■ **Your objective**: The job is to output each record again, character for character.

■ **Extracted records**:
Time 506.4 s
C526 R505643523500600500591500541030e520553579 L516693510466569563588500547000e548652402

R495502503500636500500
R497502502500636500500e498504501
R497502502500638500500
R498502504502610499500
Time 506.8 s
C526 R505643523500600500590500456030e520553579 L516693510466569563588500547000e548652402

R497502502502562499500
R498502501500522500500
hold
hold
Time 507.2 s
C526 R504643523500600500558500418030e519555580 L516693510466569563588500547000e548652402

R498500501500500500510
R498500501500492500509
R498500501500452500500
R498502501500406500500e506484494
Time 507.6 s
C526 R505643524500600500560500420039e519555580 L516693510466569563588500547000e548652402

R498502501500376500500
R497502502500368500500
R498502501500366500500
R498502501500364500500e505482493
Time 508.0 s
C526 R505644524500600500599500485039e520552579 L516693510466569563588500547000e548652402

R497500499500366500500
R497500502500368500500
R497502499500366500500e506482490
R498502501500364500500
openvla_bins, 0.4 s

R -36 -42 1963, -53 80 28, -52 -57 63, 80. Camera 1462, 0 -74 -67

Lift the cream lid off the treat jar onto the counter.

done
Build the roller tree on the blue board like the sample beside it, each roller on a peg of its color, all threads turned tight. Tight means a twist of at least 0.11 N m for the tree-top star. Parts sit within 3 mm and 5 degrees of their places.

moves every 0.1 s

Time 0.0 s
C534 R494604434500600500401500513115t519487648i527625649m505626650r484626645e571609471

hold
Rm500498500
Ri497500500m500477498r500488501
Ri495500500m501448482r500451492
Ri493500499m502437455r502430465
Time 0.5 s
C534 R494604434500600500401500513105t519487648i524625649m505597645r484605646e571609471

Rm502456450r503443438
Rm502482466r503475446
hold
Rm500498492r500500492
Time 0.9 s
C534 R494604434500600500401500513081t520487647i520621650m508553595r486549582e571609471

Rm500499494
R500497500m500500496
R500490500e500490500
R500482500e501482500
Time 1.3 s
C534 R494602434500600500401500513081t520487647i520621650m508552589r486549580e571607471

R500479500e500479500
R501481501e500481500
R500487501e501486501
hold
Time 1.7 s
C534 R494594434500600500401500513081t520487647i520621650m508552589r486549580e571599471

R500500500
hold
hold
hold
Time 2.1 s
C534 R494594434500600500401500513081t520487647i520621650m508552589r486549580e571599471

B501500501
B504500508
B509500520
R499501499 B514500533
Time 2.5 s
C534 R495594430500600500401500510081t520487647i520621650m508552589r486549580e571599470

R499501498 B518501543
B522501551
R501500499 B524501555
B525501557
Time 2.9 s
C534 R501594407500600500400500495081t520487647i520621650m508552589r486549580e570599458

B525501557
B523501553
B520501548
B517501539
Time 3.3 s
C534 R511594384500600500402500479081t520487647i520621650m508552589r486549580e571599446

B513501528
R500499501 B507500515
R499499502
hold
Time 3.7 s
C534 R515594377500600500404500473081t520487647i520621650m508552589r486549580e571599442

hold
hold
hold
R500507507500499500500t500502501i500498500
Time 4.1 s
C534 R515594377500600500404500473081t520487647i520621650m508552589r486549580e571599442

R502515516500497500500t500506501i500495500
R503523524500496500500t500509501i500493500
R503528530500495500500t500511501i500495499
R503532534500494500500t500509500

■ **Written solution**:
Time 506.4 s
C526 R505643523500600500591500541030e520553579 L516693510466569563588500547000e548652402

R495502503500636500500
R497502502500636500500e498504501
R497502502500638500500
R498502504502610499500
Time 506.8 s
C526 R505643523500600500590500456030e520553579 L516693510466569563588500547000e548652402

R497502502502562499500
R498502501500522500500
hold
hold
Time 507.2 s
C526 R504643523500600500558500418030e519555580 L516693510466569563588500547000e548652402

R498500501500500500510
R498500501500492500509
R498500501500452500500
R498502501500406500500e506484494
Time 507.6 s
C526 R505643524500600500560500420039e519555580 L516693510466569563588500547000e548652402

R498502501500376500500
R497502502500368500500
R498502501500366500500
R498502501500364500500e505482493
Time 508.0 s
C526 R505644524500600500599500485039e520552579 L516693510466569563588500547000e548652402

R497500499500366500500
R497500502500368500500
R497502499500366500500e506482490
R498502501500364500500
openvla_bins, 0.4 s

R -36 -42 1963, -53 80 28, -52 -57 63, 80. Camera 1462, 0 -74 -67

Lift the cream lid off the treat jar onto the counter.

done
Build the roller tree on the blue board like the sample beside it, each roller on a peg of its color, all threads turned tight. Tight means a twist of at least 0.11 N m for the tree-top star. Parts sit within 3 mm and 5 degrees of their places.

moves every 0.1 s

Time 0.0 s
C534 R494604434500600500401500513115t519487648i527625649m505626650r484626645e571609471

hold
Rm500498500
Ri497500500m500477498r500488501
Ri495500500m501448482r500451492
Ri493500499m502437455r502430465
Time 0.5 s
C534 R494604434500600500401500513105t519487648i524625649m505597645r484605646e571609471

Rm502456450r503443438
Rm502482466r503475446
hold
Rm500498492r500500492
Time 0.9 s
C534 R494604434500600500401500513081t520487647i520621650m508553595r486549582e571609471

Rm500499494
R500497500m500500496
R500490500e500490500
R500482500e501482500
Time 1.3 s
C534 R494602434500600500401500513081t520487647i520621650m508552589r486549580e571607471

R500479500e500479500
R501481501e500481500
R500487501e501486501
hold
Time 1.7 s
C534 R494594434500600500401500513081t520487647i520621650m508552589r486549580e571599471

R500500500
hold
hold
hold
Time 2.1 s
C534 R494594434500600500401500513081t520487647i520621650m508552589r486549580e571599471

B501500501
B504500508
B509500520
R499501499 B514500533
Time 2.5 s
C534 R495594430500600500401500510081t520487647i520621650m508552589r486549580e571599470

R499501498 B518501543
B522501551
R501500499 B524501555
B525501557
Time 2.9 s
C534 R501594407500600500400500495081t520487647i520621650m508552589r486549580e570599458

B525501557
B523501553
B520501548
B517501539
Time 3.3 s
C534 R511594384500600500402500479081t520487647i520621650m508552589r486549580e571599446

B513501528
R500499501 B507500515
R499499502
hold
Time 3.7 s
C534 R515594377500600500404500473081t520487647i520621650m508552589r486549580e571599442

hold
hold
hold
R500507507500499500500t500502501i500498500
Time 4.1 s
C534 R515594377500600500404500473081t520487647i520621650m508552589r486549580e571599442

R502515516500497500500t500506501i500495500
R503523524500496500500t500509501i500493500
R503528530500495500500t500511501i500495499
R503532534500494500500t500509500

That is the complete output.